桃瀬さんを見ると、目が合った。桃瀬さんの口角がキュッと上がる。
「なあに?」
「あ、いえ…」
うろたえかけ、ふと思い出して聞いてみた。
「あの、世良先生とはお知り合いなんですか?」
「あー、世良?うん、幼馴染なんだよね。」
「へえ…。」
そう言えば年も同じだったような、と近くに置いた桃瀬さんのカルテデータを見る。
「そうだったんですね。」
「うん、親同士が仲良くてさ。元々、俺の主治医ってあいつの父ちゃんだったし。」
「世良先生のお父さんて…院長?」
「そう。あいつ昔は、親の職業継ぐなんて嫌だーなんて言ってたんだけど」
それまで笑って話していた桃瀬さんの表情が、不意に翳った。
「…あんなに嫌がってたのにさ。あいつが今医者やってるの、俺のせいなのかも。」
「桃瀬さん…?」
検査室の自動ドアが開く気配がして振り返る。ようやく技師が来たらしい。
「では、僕はこれで。」
「うん、ありがとねー。」
点滴していない方の腕で、ひらひらと手を振ってくれる桃瀬さんに微笑み、検査室を出た。

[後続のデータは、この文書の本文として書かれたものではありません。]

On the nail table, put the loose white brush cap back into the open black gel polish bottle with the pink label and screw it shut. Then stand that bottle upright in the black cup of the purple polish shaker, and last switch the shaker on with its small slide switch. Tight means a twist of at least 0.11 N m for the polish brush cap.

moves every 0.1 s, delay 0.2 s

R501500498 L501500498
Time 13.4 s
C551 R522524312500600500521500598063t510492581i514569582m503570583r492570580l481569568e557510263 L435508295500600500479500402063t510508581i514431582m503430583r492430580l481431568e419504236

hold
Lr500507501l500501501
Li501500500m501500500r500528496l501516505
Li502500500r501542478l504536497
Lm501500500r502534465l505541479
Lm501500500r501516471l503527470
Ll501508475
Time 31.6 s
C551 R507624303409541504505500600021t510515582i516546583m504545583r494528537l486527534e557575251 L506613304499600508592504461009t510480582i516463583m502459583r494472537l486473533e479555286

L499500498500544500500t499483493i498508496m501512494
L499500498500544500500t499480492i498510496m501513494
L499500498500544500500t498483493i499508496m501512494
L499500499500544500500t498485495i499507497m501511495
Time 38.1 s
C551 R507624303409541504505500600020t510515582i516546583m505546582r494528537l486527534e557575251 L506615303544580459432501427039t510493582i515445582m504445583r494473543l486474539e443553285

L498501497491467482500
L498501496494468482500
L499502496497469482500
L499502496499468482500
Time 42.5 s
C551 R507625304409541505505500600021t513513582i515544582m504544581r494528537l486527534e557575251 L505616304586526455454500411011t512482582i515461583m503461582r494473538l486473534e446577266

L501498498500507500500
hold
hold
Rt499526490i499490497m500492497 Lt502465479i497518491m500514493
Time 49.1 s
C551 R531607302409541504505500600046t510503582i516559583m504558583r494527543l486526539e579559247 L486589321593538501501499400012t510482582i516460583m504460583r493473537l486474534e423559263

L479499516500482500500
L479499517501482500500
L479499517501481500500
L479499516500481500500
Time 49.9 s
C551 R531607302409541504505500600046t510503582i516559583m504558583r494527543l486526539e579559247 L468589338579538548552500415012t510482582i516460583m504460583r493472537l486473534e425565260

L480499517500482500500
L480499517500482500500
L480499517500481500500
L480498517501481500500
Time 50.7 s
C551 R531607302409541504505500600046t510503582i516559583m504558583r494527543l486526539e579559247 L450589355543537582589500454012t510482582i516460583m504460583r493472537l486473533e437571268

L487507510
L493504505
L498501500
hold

その後も外来対応をこなし、ようやく昼休憩の時間になった。
財布とスマホだけ持ち、近くのコンビニへ行こうと正面玄関から外へ出た。
―気づいたのは、桜色の髪の毛があまりに目立つせいだった。
正面玄関脇の駐車スペースで、桃瀬さんが誰かと話している姿が目に留まる。随分いい身なりの、長身の男だった。
検査前に僕と話していた時とは打って変わって厳しい顔つきをした桃瀬さんが、男に何か言って背を向けた。男がすかさず、桃瀬さんの細い腕を掴んで引き留める。
何を言っているのかまでは分からなかったけれど、やがて桃瀬さんは諦めたような表情で車に乗り込んだ。
運転席に長身の男が乗り込む。二人を乗せた黒い外車は、僕が立っていた場所とは反対方向へ走り去って行った。